Yahoo as a company needs to bring users back, it needs products that users can’t live without and services that will allow people to engage with its sites and content. It seems Mayer is slowly carving out what all that means. She has reportedly been meeting with Silicon Valley heavyweights such as AOL Inc CEO Tim Armstrong, another ex-Googler; Silicon Valley lawyer Larry Sonsini; and Wall Street investment bankers. Mayer has also been meeting with promising startups in the valley for possible acquisitions including restaurant reservation site, OpenTable Inc and advertising technology companies PubMatic, Turn and Millennial Media.
A few weeks ago the company sold off a portion of its stake in Chinese internet powerhouse Alibaba. The deal netted the company US$4.3-billion so it’s not short of cash for new acquisitions. It also has the money to hunt for new engineering talent or strengthen its core services. Reportedly there are two types of deals are under consideration: companies that will increase user engagement, including on mobile, and those that will boost advertising returns, a source said to Reuters.

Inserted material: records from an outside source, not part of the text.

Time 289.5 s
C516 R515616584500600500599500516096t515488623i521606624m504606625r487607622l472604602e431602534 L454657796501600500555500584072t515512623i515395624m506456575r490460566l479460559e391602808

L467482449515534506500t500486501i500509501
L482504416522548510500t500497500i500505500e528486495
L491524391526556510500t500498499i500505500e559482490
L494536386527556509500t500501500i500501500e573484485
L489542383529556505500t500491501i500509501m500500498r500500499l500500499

Mayer’s strategy isn’t challenge-free, as Reuters points out:
“The new strategy is not without risks: it positions Yahoo squarely against Facebook Inc and Google. It also risks alienating a large, media-focused contingent that is already weakened by the departure of Ross Levinsohn, who had championed a media-centric approach when he was interim CEO before Mayer’s arrival in July.”
Currently about 700-million people visit a Yahoo site every month, so it’s still ranked quite high on a global scale, however its mobile offerings are not as impressive.

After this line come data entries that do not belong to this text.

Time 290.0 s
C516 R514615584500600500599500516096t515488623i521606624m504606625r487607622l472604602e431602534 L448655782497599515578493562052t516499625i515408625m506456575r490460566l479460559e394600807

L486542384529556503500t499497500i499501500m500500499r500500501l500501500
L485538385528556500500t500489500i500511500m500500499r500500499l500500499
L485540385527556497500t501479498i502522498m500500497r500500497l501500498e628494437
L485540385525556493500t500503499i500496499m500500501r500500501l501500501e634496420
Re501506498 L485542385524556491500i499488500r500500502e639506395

“The largest change is to be deadly serious about mobile,” a former Yahoo manager tells the news agency.
“Yahoo faces tough competition from Facebook and Google, two companies that have taken consumers’ time, engineering talent and market value from Yahoo. They are also trying to make the transition to mobile, but it has been difficult,” the report continues.
Mayer faces a few challenges as CEO and will be expected to deliver considering the size of her paycheck. She must work on improving on products that users love and would like to see restored to their former glory (such as Flickr) and introducing new products and services that position the company as a technology powerhouse at the forefront of innovation.
Everything hangs on today’s quarterly earnings report.